今回の回復ミーティングでチームで作文の読み回しをしたり、たくさんの人に自分の傷を話す機会も多く得たことで、自分の体験が恥ずかしい気持ちとか、傷を隠したい気持ちがだいぶ減りました。誰にでも話して、知ってもらえることで、すごくみんなとの壁がなくなっていくような感じがある、と思いました。
今は自己否定をする気持ちもなくなり、すごくいいコンディションだなって思ってます。お父さんがミーティングの講義の最後のほうで、人は精密機械ではないので気持ちが落ちることもあるのは当たり前で、ミーティングをしたからといって、ずっと前向きで明るい自分になるわけじゃないって話してくれたのを聞いて、ほっとしました。
自分は考えが0か100になりがちで、一度前向きな気持ちになったら、次に気持ちが落ちたら自分は治ってないんだ、となりそうでした。
それで質問なんですけど、コンディションの波があったとして、気持ちが落ちそうなときに、そういう状態にブレーキをかけるときに何か必要でしょうか。例えば、気持ちが落ちたら、その理由をすぐに考えてハッキリさせ、曖昧に流さないですぐ解決にする、というようなことでいいでしょうか。
【お父さんの答え】
その答えなら、落ちたときの対処法というよりも、もっと本質的なことで考えておくべきことがあるね。
例えばカニの甲羅は硬いよね。カニが成長していくとき、どうやって甲羅を大きくしていくか知ってる? 硬い甲羅は大きくすることができないので、その甲羅を脱いで、脱皮しながら成長して大きくなっていく。だから、脱皮したばかりのカニは甲羅がぶよぶよに柔らかい。僕らは子供の頃、脱皮をしたばかりのカニをブヨガニといっていた。
それと同じで、ミーティングで成長したといっても、古い甲羅を脱いだだけで、まだ新しい甲羅が出来上がっていない。ぶよぶよの甲羅ということ。
つまり、過去の自己否定をしていた自分は、家族との人間関係や家庭の空気感から作ってきた価値観で生きてきた。その価値観では自分の人生は成立しないと挫折感を抱えてしまっているのに、他の価値観を入れることができなかったため、延々とその価値観で捉え続けてしまい自己否定をしてしまっていた。
心の傷を癒すミーティングで今まで囚われていた価値観を理解し、自己否定をしなくなったといっても、新しい価値観が急に出来上がったわけではないので、まだまだ新しい価値観を作っていくのには時間がかかると思った方がいいですよ、ということ。
パソコンで言えば、古いOS(オペレーション・システム)のソフトウェアを捨てて、新しいOSに入れ替えなければならない。
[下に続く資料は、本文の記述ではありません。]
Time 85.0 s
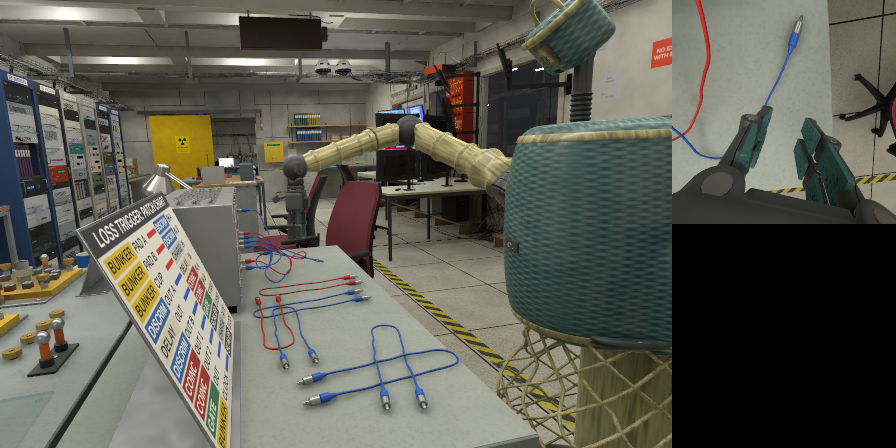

その新しいOSはやや未完成だし、まだ自分がそのOSで動くことに慣れていない、ということを自覚したほうがいいということです。
だから、気持ちが落ちたときにどうしたらいいか、と考えるのではなく、新しい価値観はそんなに簡単に気持ちが落ちないようなものを入れる、と考えるべきだよね。
みんなが苦しさを抱えてしまった価値観は理詰めの価値観です。次にもっと大きな価値感を入れようとするとき、あまり理詰めで考えないほうがいい。
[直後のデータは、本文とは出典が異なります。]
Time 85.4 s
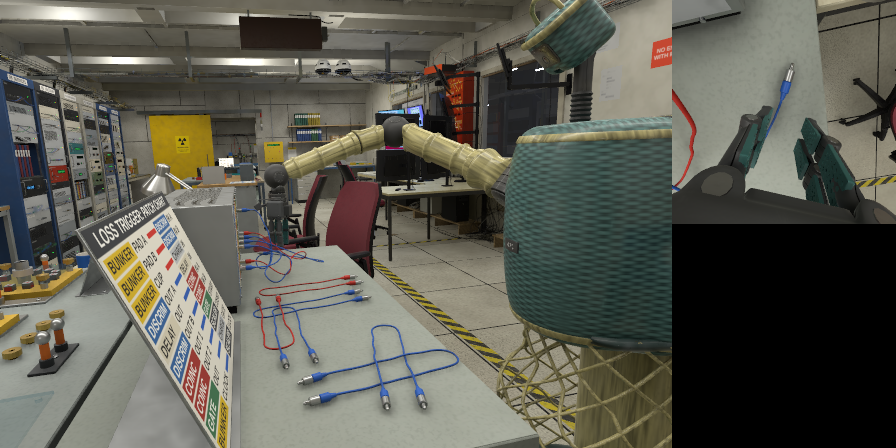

意識と無意識があるとすると、意識は理詰めです。人は論理的に根拠を積み上げながら考える。無意識のほうは、理詰めではない。直感とか、第六感というなんとなくのイメージです。そういう感覚を大事にして新しい価値観に肉付けして行く。
人間は時にはヤクザな気持ちを少し持っていたほうがいい、といったりしてきましたが、それは違法行為をしていいということではなくて、論理や常識に縛られない第六感を養っておくという意味です。
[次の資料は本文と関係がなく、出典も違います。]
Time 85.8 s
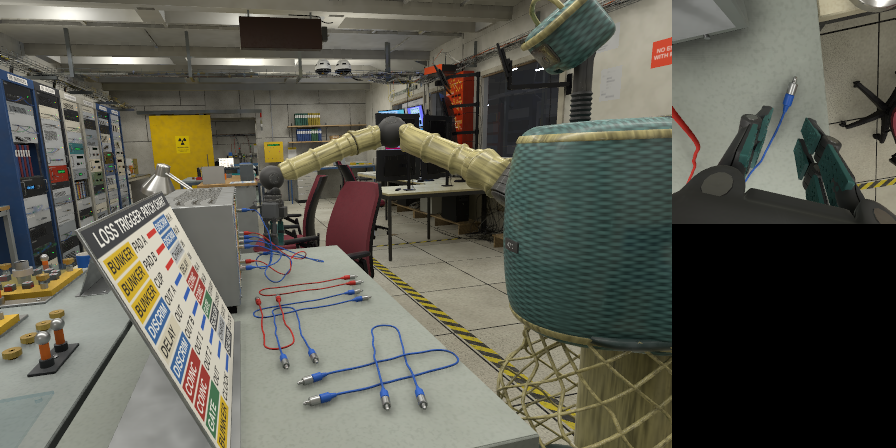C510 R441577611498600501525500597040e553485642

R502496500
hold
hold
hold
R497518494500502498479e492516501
意識と無意識では、スケールの大きさでは無意識のほうが大きいと思います。
そういう第六感や、今まで押し込めてきた本能的な発想というのを大事にして、理屈よりも自分の好き、嫌いをハッキリさせながら、自分の新しい価値観を養っていく。
そういうわけで、誰かが決めた価値観に従いながら生きていくのではなく、自分で作っていく新しい価値観の中で自分を活かそうとする姿勢を持つと考えると、これまでとは180度違うスタンスになると思います。
新しい価値観を作ろうとする中で、壁に当たったり、スランプを感じてちょっと落ち込むのはいいと思います。しかし、古い価値観に自分を当てはめて落ち込んでいたとしたら、それは方向が間違っていると考えるべきです。
要は、前を向いて落ち込んでいるのか、後ろを向いて落ち込んでいるのか、そこをしっかり見極めたほうがいいですね。
人は目標を高く持つと、必ず壁に当たります。だから、壁に当たるほうがむしろいい状態で、そこを越えていくために苦労するのはいいこと。前向きに新しい価値観で生きるために落ち込むなら、たまにそういうことがあってもいいのだと思います。